Fig 6: Fig. Same 61-yo male patient with liver cirrhosis and steatosis using MRQuantif software. Selected ROIs are placed manually: three in the liver, one in the spleen, two in paraspinal muscles, and one in the background noise (a). The software then automatically calculates R2* (and T2*) values and further provides results calculated with the selected SIR method (b). The LIC is then stated for each method. It also allows the user to choose between different calibration formulas and fitting procedures (c), it measures 29% FF.

Data post-processing                                               

Following automated liver segmentation and ROI positioning in segments V-VI on the 6-echo 3D-GRE liver images, LiverLab (LL) software automatically generates a diagram which shows the percentage of fat and its standard deviation. Similarly, after MRS, LL software automatically generated a spectra and clinical report containing, the percentage of fat for the ROI positioned in segments V-VI. Then the LL results were sent to the PACS for interpretation of the fat screening component. 

The 11-echo 2D-ME-GRE images were processed with the gratis online semi-automated MRQuantif (MRQ) program from the University of Rennes (France) which requires the following manual ROI placements on a single image: three in the liver, two in the paravertebral muscles, one in the spleen, and one in the background noise. These same ROI positions were automatically transferred to the matching slice for all the other TE sequences.

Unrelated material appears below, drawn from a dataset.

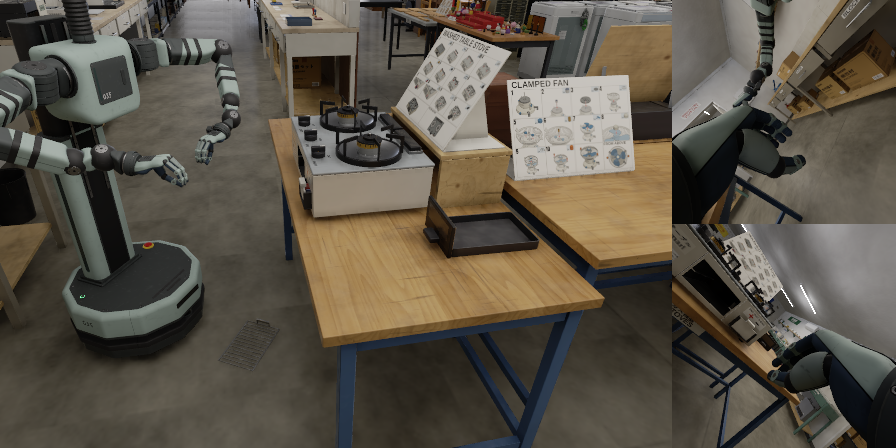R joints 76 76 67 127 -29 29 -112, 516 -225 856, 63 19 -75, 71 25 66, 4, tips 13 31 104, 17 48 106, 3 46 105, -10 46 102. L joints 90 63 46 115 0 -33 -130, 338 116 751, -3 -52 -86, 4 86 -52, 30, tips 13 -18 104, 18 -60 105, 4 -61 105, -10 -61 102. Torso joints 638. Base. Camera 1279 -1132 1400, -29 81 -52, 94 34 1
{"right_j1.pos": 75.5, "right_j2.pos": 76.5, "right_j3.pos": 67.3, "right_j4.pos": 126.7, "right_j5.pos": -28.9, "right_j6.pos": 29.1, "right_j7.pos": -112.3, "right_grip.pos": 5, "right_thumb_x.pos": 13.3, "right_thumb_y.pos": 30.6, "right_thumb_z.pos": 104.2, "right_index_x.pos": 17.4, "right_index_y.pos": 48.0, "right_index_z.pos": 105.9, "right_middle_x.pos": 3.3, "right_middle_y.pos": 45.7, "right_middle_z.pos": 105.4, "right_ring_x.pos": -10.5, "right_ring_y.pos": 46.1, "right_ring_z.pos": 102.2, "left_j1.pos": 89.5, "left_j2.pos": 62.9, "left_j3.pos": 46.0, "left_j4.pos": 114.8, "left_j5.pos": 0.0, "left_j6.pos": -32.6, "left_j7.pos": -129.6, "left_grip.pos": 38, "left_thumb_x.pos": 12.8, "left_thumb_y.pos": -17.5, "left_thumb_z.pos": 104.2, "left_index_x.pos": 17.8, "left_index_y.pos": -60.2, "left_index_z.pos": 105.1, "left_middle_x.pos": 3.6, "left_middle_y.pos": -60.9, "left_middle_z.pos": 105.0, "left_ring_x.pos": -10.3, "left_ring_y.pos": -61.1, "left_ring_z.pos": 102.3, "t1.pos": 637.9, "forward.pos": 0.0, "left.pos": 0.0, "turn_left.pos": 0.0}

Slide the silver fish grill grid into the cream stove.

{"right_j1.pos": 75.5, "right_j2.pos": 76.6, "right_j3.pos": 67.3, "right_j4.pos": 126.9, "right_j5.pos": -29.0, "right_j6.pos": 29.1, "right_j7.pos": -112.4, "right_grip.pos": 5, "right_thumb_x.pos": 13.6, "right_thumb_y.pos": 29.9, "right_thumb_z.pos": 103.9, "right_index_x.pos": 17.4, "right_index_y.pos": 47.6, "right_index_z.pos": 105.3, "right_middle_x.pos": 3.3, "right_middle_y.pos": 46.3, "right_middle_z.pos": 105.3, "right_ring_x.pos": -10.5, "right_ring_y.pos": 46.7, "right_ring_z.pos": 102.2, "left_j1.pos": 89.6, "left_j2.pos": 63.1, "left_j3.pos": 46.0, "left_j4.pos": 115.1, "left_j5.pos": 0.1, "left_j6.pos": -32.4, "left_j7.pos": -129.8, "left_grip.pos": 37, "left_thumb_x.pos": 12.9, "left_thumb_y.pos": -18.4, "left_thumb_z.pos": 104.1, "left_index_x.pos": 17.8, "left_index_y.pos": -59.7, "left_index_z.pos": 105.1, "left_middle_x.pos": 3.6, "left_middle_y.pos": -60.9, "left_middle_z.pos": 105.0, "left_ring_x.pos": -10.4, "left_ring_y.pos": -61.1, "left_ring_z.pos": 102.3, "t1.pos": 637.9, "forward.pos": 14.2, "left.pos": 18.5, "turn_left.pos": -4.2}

Quantitative analysis of PDFF 

As a standard of reference, manual quantitative image analysis was performed using a picture archiving and communication system (PACS). On a mid-hepatic axial 3D-ME GRE slice, two readers respectively, independently selected an axial slice within the middle third of the liver, on an axial 3D-ME GRE slice, identical to that selected for 2D-ME-GRE slice MRQuantif. They manually drew a single large free-hand volumetric region of interest (VOI) to encompass the liver circumference, avoiding major hilar vessels, bile ducts, liver edges, artifacts and large focal liver lesions to measure PDFF estimates on fat sequence. Finally, the mean FF values from the two readers were averaged and used as the reference measurement. 

Semi-automated PDFF in % values generated with MRQ were performed by manually placing three ROIs in the liver, two ROIs in the paravertebral muscles, one ROI in the spleen and one ROI in the image noise. The software then calculates the fat content of the liver. This was performed by the same readers independently. 

Then, considering the PDFF values from the large single-slice FH-VOI on 3D-ME-GRE LL as the standard of reference, we compared PDFF values from: (a) semi-automated 2D-ME-GRE MRQ images to the standard of reference, (b) fully-automated volume 3D-ME-GRE LL images to the standard of reference, (c) fully-automated MRS LL images to the standard of reference. 

Statistical analysis 

All statistical analyses were performed using SPSS 27 or R. Probabilities lower than p < 0.05 were assumed to be significant.